In providing the most shocking ending possible, Behind Her Eyes’ creators appear to have forgotten that a shocking ending does not, in fact, make a good one, nor is it a meaningful substitute for a lack of character development, tension or coherence
Starring Eve Hewson, Tom Bateman, Simona Brown, and Robert Aramayo
Marketed as a psychological thriller, Behind Her Eyes starts with a convincing enough premise, with wide-eyed Louise (Simona Brown) becoming accidentally entangled in a marriage that appears to conceal unfathomable secrets. The love triangle blooms when Louise meets handsome Scot David (Tom Bateman) on a night out and has a one night stand, before discovering that he is a) her new boss (he, ironically, a psychiatrist, and she, an able and professional secretary – by which, I mean, she owns a couple of blouses, frequently drops stuff down herself and occasionally breaks into the office after hours to repurpose other people’s belongings: a model employee, truth be told) and b) he is married.
His wife is the obviously insane Adele (Eve Hewson), who Louise becomes close friends with after learning that they both suffer from incredibly vivid nightmares.
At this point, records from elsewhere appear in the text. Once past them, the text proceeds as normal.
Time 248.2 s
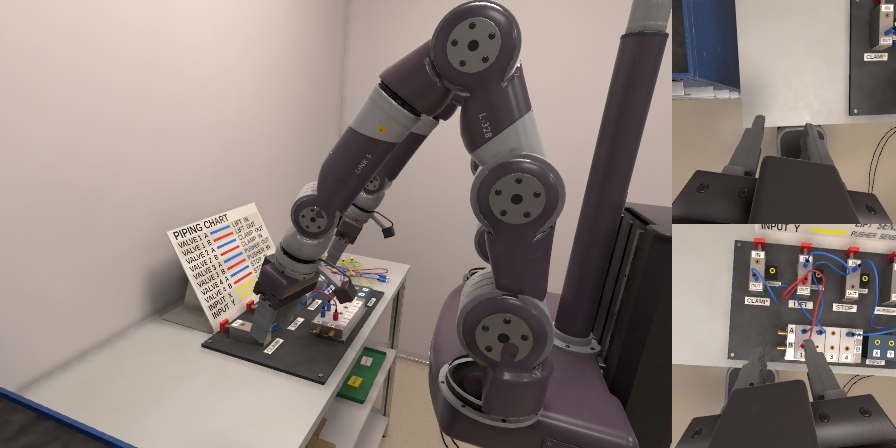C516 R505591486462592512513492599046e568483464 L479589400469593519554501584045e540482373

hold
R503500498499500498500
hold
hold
Quite why Adele’s clearly unhinged eye acting for the entire series doesn’t give away to Louise that she’s not trustworthy is anybody’s guess, but without that there wouldn’t be much of a plot.
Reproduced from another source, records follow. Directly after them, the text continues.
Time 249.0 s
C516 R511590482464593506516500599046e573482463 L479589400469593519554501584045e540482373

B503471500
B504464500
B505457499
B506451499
There are so many ways in which this plot could have gone. There is clearly something amiss in the seemingly picture-perfect relationship that Adele and David share. Supposedly sweethearts, they have a long history, including David supporting Adele through some pretty serious and traumatic events in her life. There could have been some sort of sinister secret lurking behind this veneer of perfection, as Louise slowly gets pulled in.
Alas, it just isn’t interesting. The characters wander around aimlessly for five and a half episodes, before a bonkers supernatural twist comes throwing itself out of left field and the audience are left, blinking at the screen, wondering why they wasted six hours of their lives on what must be the laziest plot resolution in history.
I’m not entirely sure who works on the marketing team at Netflix who decided that this was a psychological thriller but, to me, a psychological thriller involves a) something that is thrilling, of which this most certainly isn’t, and b) something that involves psychology. Sure, there’s a glimpse into the psyches of Adele and Louise through their dreams, but that’s far more of a pseudoscience than actual psychology is. There are so many other avenues that an actual psychological thriller could have taken, such as Louise questioning her sanity or slowly unravelling over the course of the series. Instead, Louise remains the same dull, uninteresting and unlikeable person that she was when the first episode started.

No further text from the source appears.